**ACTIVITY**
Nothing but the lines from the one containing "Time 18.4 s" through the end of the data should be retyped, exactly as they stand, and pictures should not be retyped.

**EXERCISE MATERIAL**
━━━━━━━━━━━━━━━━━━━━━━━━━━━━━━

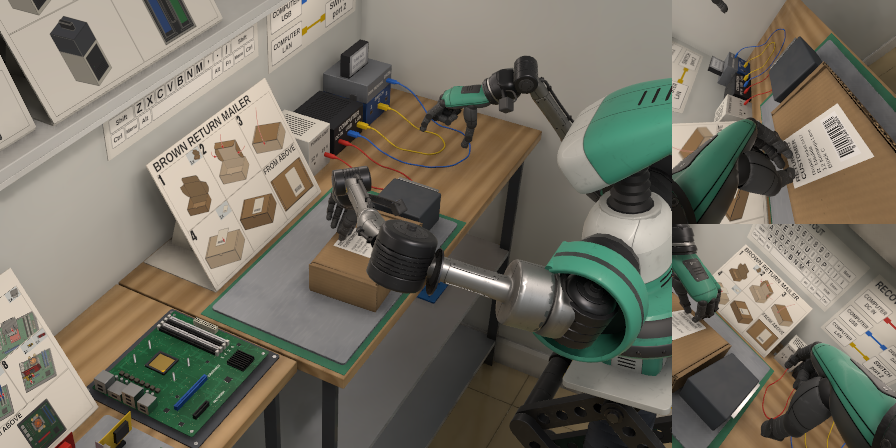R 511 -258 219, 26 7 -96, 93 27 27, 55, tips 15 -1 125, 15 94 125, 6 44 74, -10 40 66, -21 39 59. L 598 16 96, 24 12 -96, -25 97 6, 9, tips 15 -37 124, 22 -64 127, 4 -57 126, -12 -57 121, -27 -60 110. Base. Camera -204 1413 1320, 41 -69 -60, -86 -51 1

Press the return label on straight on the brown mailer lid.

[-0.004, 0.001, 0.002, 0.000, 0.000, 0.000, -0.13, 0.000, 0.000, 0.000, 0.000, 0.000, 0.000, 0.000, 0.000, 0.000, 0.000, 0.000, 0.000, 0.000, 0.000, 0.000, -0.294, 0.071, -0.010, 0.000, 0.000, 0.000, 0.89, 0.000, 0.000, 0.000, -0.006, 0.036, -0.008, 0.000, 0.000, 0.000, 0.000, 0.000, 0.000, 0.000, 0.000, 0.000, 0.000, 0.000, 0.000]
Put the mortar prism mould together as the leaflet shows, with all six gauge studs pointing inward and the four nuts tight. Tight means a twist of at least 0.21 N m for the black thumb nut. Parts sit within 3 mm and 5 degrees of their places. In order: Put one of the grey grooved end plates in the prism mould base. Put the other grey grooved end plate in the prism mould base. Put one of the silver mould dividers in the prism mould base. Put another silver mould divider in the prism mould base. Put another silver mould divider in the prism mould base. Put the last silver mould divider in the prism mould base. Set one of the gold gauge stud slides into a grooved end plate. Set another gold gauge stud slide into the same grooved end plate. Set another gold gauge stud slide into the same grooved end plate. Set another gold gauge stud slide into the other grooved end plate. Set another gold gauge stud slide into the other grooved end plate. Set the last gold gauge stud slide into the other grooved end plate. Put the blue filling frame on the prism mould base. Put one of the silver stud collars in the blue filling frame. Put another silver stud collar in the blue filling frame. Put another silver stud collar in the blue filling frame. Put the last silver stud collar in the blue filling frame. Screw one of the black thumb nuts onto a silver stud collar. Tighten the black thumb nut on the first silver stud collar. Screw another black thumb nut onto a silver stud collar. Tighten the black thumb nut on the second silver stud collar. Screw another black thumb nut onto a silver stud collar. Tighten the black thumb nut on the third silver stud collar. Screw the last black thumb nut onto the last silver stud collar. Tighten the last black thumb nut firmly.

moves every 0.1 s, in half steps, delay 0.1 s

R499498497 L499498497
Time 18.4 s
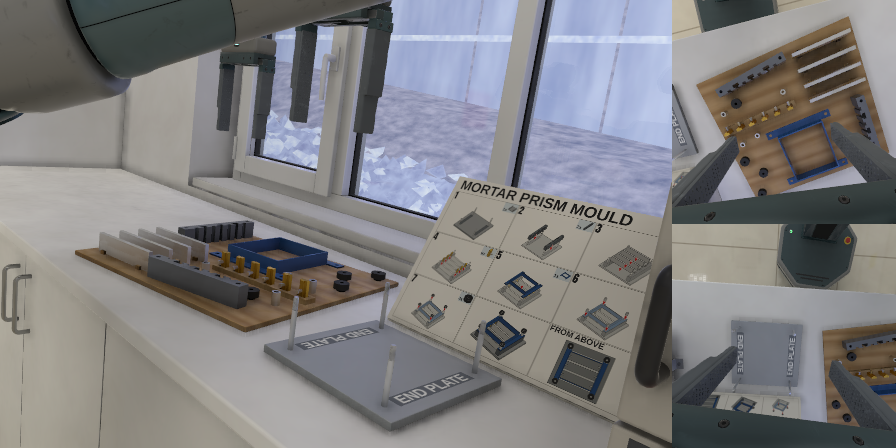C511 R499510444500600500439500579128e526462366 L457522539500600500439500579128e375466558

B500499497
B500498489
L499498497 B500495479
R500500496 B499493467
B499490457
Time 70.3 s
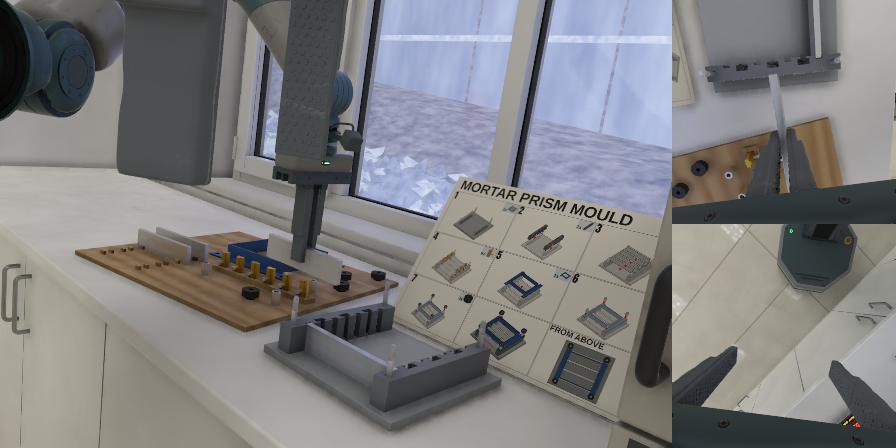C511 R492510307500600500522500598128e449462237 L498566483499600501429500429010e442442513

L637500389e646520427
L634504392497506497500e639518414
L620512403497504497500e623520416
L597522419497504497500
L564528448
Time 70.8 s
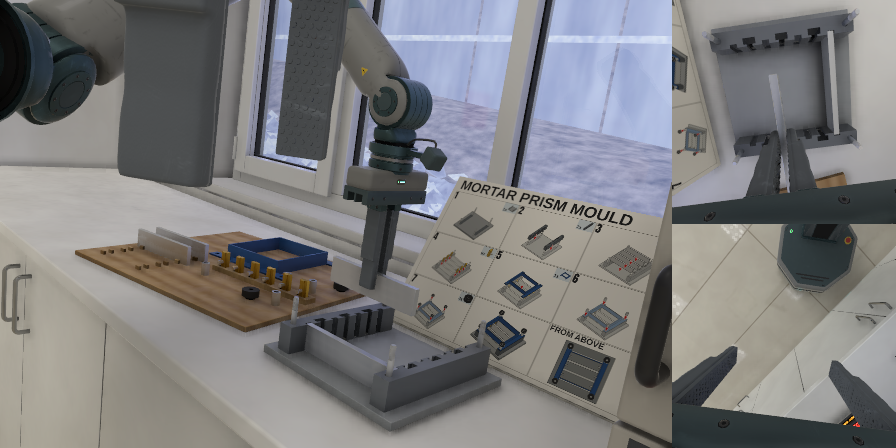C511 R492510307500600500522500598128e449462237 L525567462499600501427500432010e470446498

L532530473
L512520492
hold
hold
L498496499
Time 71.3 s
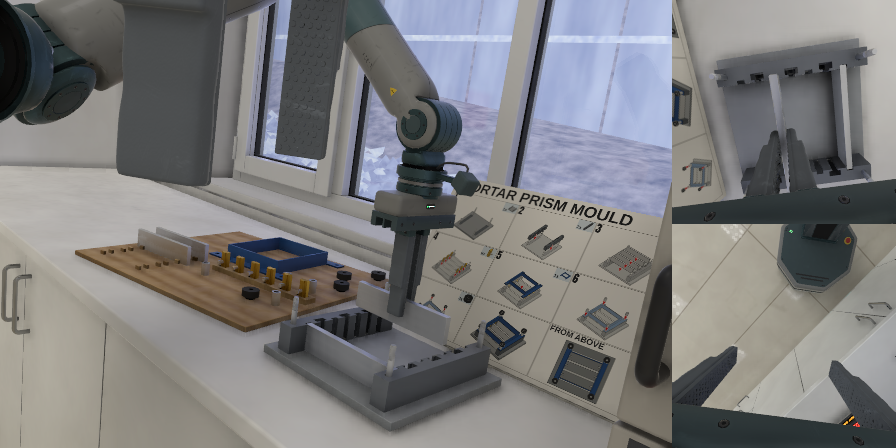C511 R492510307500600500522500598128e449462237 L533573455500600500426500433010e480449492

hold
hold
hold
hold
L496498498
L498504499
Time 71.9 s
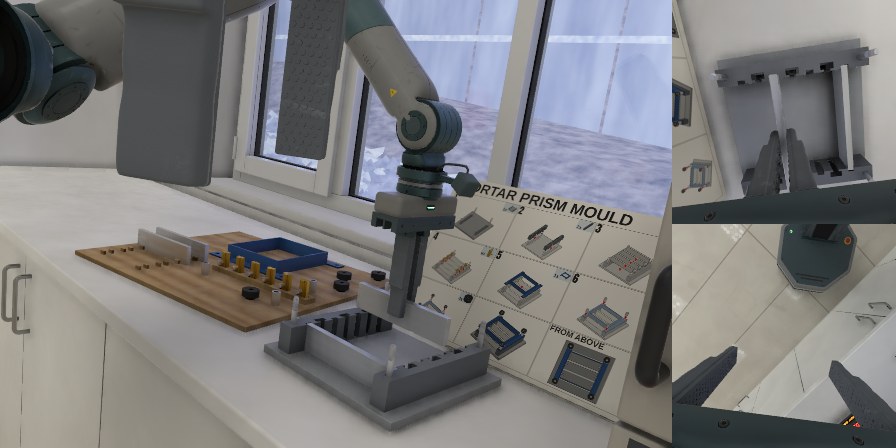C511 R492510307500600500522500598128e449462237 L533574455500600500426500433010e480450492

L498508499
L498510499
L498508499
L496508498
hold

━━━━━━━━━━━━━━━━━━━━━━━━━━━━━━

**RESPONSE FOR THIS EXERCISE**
Time 18.4 s
C511 R499510444500600500439500579128e526462366 L457522539500600500439500579128e375466558

B500499497
B500498489
L499498497 B500495479
R500500496 B499493467
B499490457
Time 70.3 s
C511 R492510307500600500522500598128e449462237 L498566483499600501429500429010e442442513

L637500389e646520427
L634504392497506497500e639518414
L620512403497504497500e623520416
L597522419497504497500
L564528448
Time 70.8 s
C511 R492510307500600500522500598128e449462237 L525567462499600501427500432010e470446498

L532530473
L512520492
hold
hold
L498496499
Time 71.3 s
C511 R492510307500600500522500598128e449462237 L533573455500600500426500433010e480449492

hold
hold
hold
hold
L496498498
L498504499
Time 71.9 s
C511 R492510307500600500522500598128e449462237 L533574455500600500426500433010e480450492

L498508499
L498510499
L498508499
L496508498
hold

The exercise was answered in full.